Dihexyl sodium sulfosuccinate

• CAS: 3006-15-3
• Catalog Number: ACM3006153
• Category: Main Products
• Molecular Weight: 388.5
• Molecular Formula: C16H29NaO7S
• Synonyms: Sodium dihexyl sulfosuccinate
• IUPAC Name: Sodium;1,4-dihexoxy-1,4-dioxobutane-2-sulfonate
• Canonical SMILES: CCCCCCOC(=O)CC(C(=O)OCCCCCC)S(=O)(=O)[O-].[Na+]
• InChI: InChI=1S/C16H30O7S.Na/c1-3-5-7-9-11-22-15(17)13-14(24(19,20)21)16(18)23-12-10-8-6-4-2;/h14H,3-13H2,1-2H3,(H,19,20,21);/q;+1/p-1
• InChI Key: WVFDILODTFJAPA-UHFFFAOYSA-M
• Melting Point: 230 °C
• Appearance: Liquid
• Storage: Store at +15 °C to +25 °C
• Active Content: 80%
• Exact Mass: 388.15316872
• Hydrogen Bond Acceptor Count: 7
• Hydrogen Bond Donor Count: 0
• Monoisotopic Mass: 388.15316872
• Physical State: Solid
• Rotatable Bond Count: 16
• Topological Polar Surface Area: 118 Ų

Case Study

Dihexyl Sodium Sulfosuccinate for the Extraction of Heavy Metals

Smirnova, Svetlana V., et al. Talanta, 2024, 269, 125504.

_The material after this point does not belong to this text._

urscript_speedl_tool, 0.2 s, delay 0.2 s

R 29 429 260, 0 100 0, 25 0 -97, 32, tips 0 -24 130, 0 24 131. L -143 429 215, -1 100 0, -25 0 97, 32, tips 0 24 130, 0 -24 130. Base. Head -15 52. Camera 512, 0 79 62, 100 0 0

Researchers developed an aqueous two-phase system (ATPS) with benzethonium chloride (BztCl) and sodium dihexyl sulfosuccinate (NaDHSS) to conduct liquid-liquid microextraction of metal ions Cd(II), Co(II), Cu(II), Mn(II), Ni(II), and Pb(II) before determining their quantities through ICP-OES.
Extraction Method and Validation
The combination of the cationic surfactant BztCl and the anionic surfactant NaDHSS achieved liquid-liquid phase separation at a 1:1 molar ratio with total surfactant concentrations between 0.01 and 0.2 mol L-1 to assess extraction performance. The use of 8-hydroxyquinoline as a complexing agent resulted in extraction efficiencies approaching 100% for Cd(II), Co(II), Mn(II), Ni(II), and Pb(II) and an 88% efficiency for Cu(II).
Before ICP-OES analysis, researchers extracted components enriched in the surfactant phase with 0.2 M HNO3. The method ensured a preconcentration time of 30 seconds within the BztCl-NaDHSS-H2O ATPS and achieved a high degree of back-extraction within 1 minute. This significantly minimized sample preparation time, mitigated matrix effects, and yielded low limits of detection (LODs) ranging from 0.04 to 1.0 μg L-1, with a preconcentration factor of 120. The accuracy of the method was confirmed through the analysis of certified reference materials of surface water, as well as real samples from tap, sea, and wastewater.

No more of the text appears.